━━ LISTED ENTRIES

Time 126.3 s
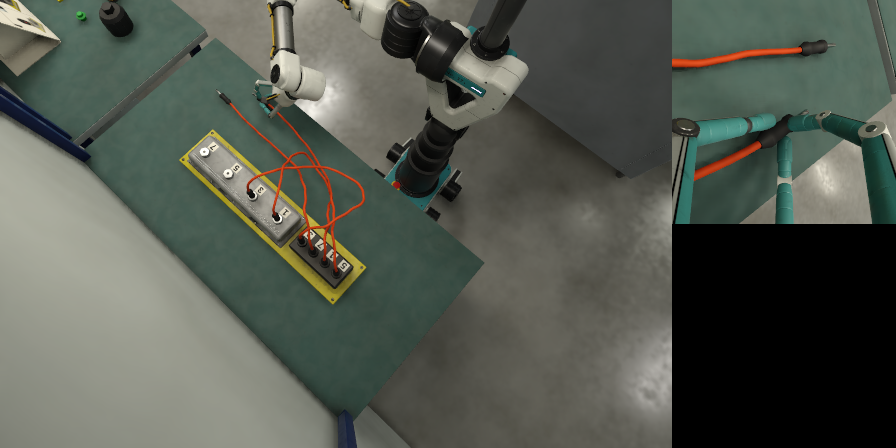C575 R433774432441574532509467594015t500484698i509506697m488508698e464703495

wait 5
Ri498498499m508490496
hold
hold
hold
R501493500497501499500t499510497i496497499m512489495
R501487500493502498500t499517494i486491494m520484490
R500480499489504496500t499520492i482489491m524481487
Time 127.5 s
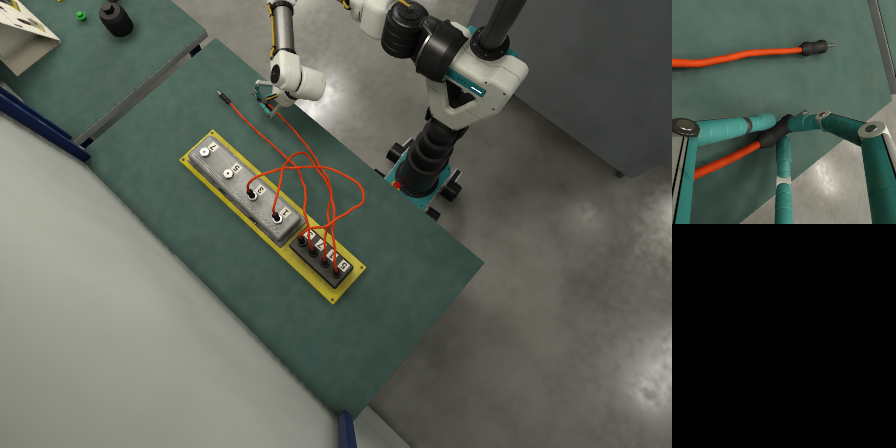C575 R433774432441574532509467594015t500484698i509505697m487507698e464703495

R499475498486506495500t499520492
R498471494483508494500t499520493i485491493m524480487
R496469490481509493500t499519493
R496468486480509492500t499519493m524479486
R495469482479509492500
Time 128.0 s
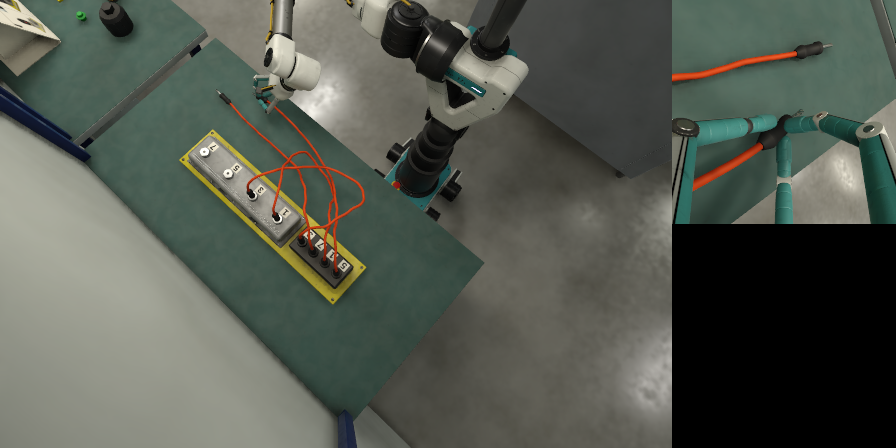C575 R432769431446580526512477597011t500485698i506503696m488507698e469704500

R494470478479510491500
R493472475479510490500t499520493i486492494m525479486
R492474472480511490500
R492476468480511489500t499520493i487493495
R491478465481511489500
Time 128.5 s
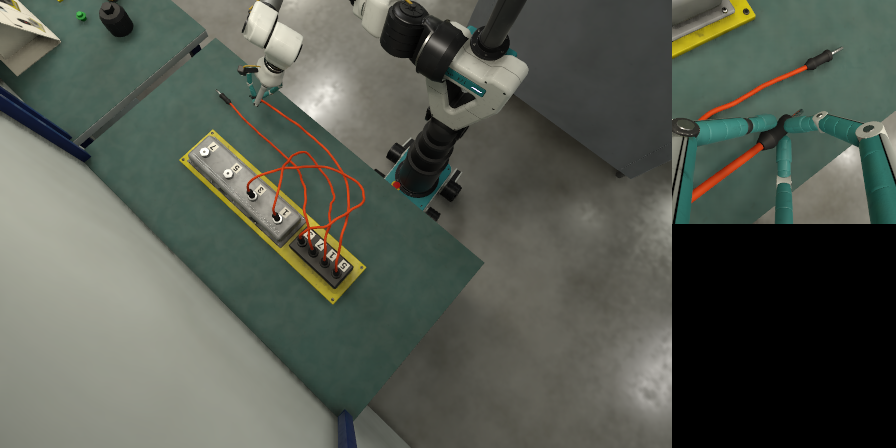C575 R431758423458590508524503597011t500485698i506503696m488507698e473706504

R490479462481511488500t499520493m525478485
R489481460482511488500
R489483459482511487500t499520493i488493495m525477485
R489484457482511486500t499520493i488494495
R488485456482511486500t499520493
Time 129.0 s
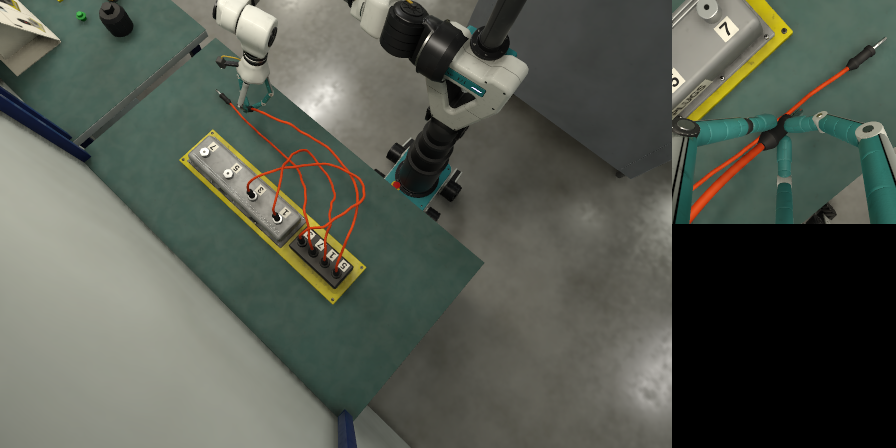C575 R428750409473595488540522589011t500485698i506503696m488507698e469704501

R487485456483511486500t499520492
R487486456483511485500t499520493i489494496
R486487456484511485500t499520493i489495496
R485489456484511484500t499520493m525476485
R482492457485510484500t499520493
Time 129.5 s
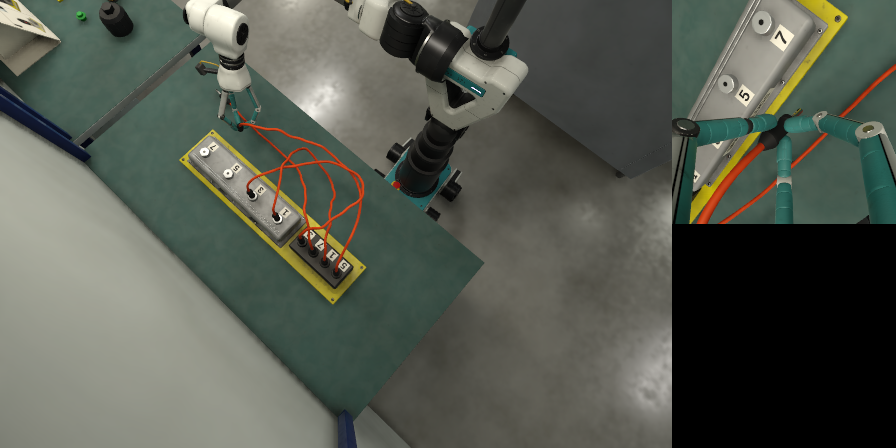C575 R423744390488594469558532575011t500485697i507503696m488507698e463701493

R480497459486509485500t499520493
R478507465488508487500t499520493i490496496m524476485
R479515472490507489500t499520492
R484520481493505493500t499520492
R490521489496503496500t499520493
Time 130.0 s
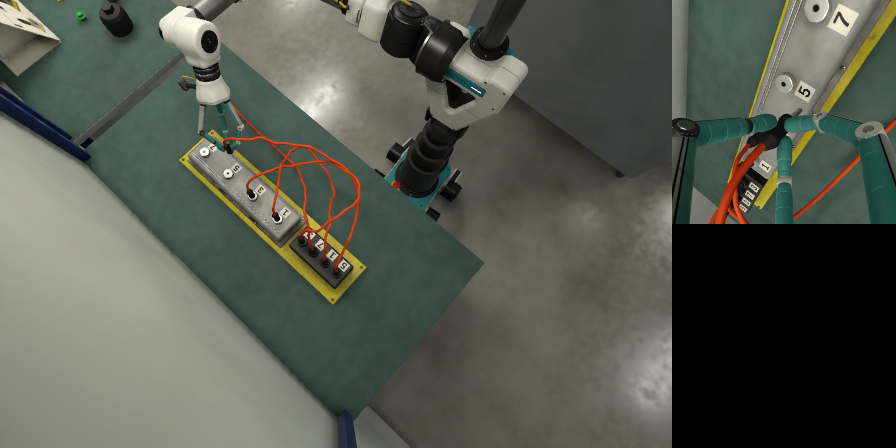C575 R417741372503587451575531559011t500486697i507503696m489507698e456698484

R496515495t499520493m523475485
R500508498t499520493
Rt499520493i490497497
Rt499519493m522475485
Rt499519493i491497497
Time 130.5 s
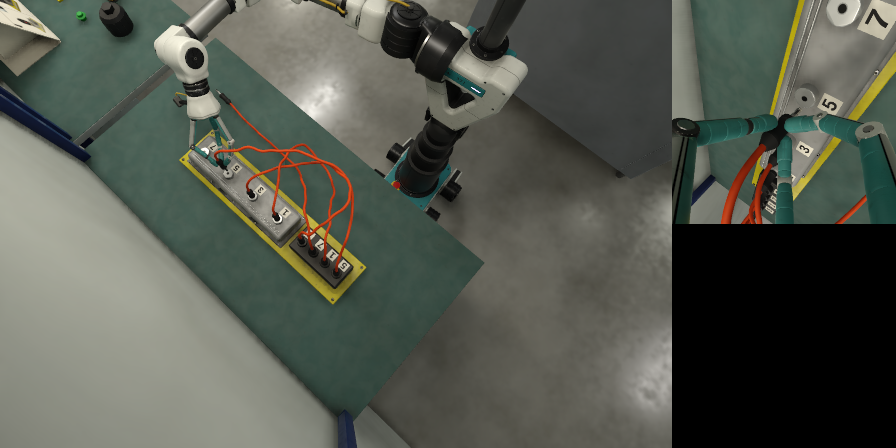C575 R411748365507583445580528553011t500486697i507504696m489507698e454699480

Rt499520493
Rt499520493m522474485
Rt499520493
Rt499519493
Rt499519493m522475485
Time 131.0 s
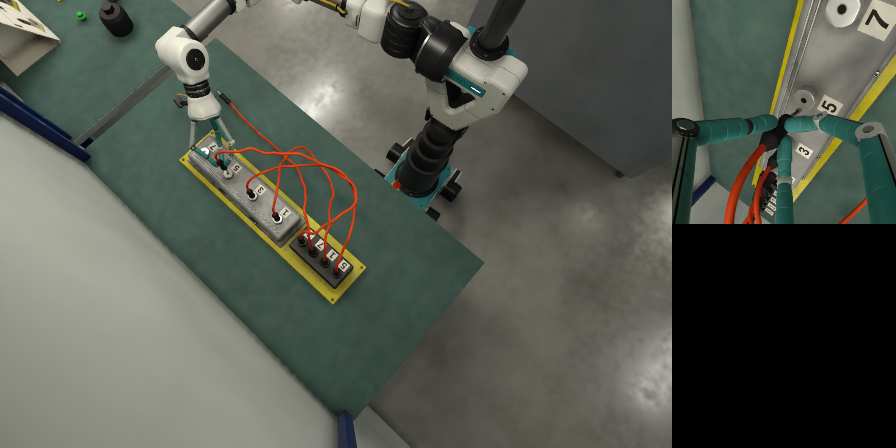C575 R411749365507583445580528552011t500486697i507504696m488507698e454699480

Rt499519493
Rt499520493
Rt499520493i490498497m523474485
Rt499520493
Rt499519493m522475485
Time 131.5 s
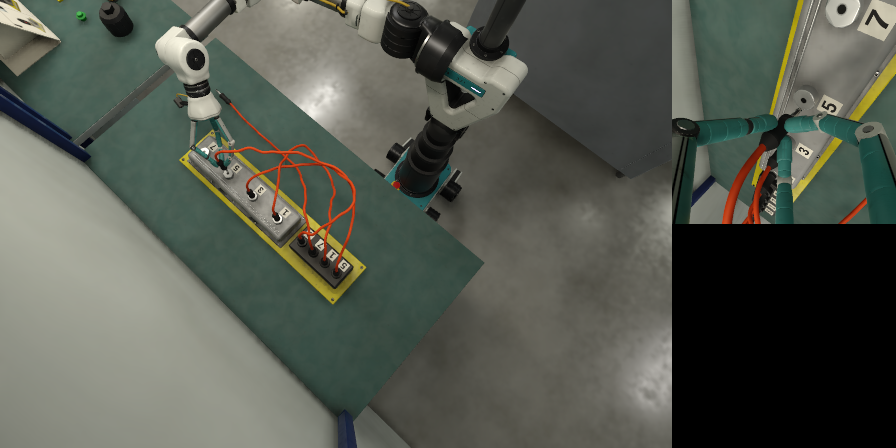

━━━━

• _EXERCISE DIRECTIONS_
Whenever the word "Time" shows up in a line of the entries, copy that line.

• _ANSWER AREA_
Time 126.3 s
Time 127.5 s
Time 128.0 s
Time 128.5 s
Time 129.0 s
Time 129.5 s
Time 130.0 s
Time 130.5 s
Time 131.0 s
Time 131.5 s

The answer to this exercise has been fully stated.